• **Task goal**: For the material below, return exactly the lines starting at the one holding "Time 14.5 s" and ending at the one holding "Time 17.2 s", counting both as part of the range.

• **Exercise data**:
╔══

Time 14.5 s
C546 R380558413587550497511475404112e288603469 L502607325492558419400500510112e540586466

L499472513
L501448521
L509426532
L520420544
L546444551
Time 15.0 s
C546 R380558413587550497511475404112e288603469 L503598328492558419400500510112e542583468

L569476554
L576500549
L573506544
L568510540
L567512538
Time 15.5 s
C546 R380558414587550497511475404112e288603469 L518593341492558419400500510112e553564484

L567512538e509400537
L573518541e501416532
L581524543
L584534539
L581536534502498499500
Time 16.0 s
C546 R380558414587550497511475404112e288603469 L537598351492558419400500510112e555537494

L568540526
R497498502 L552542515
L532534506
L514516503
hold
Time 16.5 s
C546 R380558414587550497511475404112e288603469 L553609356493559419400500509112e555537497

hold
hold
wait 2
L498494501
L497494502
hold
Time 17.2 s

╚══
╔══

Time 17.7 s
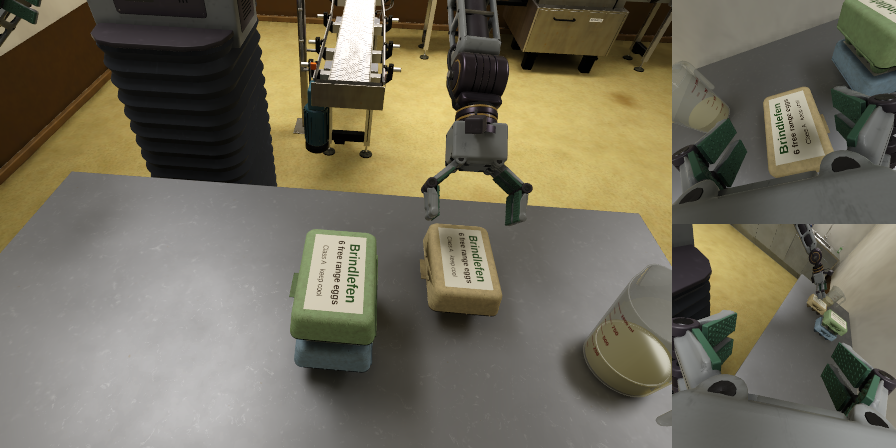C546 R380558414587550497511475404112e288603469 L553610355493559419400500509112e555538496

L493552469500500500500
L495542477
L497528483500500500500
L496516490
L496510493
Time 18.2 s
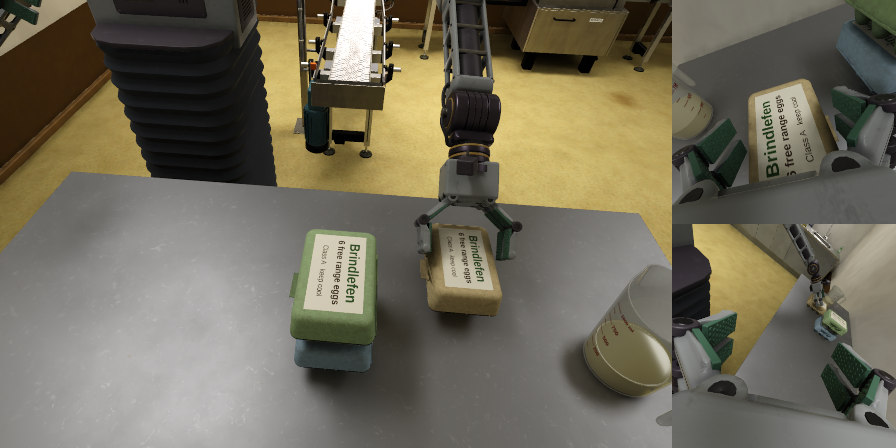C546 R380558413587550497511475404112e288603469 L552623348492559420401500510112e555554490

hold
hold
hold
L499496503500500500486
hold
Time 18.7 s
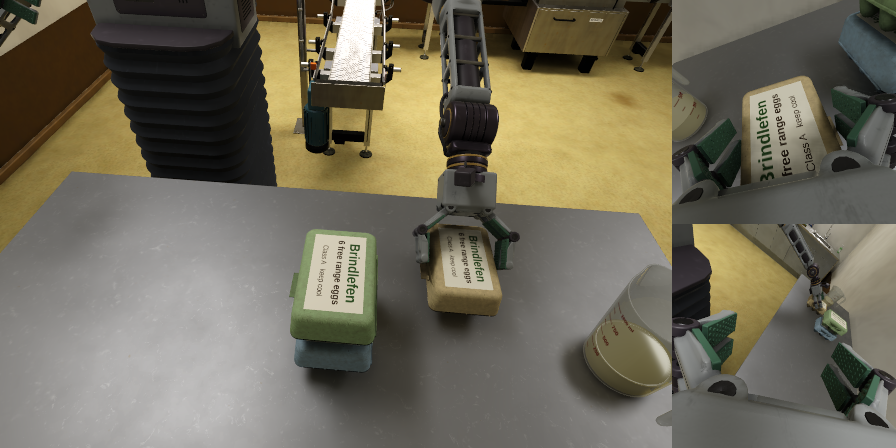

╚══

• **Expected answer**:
Time 14.5 s
C546 R380558413587550497511475404112e288603469 L502607325492558419400500510112e540586466

L499472513
L501448521
L509426532
L520420544
L546444551
Time 15.0 s
C546 R380558413587550497511475404112e288603469 L503598328492558419400500510112e542583468

L569476554
L576500549
L573506544
L568510540
L567512538
Time 15.5 s
C546 R380558414587550497511475404112e288603469 L518593341492558419400500510112e553564484

L567512538e509400537
L573518541e501416532
L581524543
L584534539
L581536534502498499500
Time 16.0 s
C546 R380558414587550497511475404112e288603469 L537598351492558419400500510112e555537494

L568540526
R497498502 L552542515
L532534506
L514516503
hold
Time 16.5 s
C546 R380558414587550497511475404112e288603469 L553609356493559419400500509112e555537497

hold
hold
wait 2
L498494501
L497494502
hold
Time 17.2 s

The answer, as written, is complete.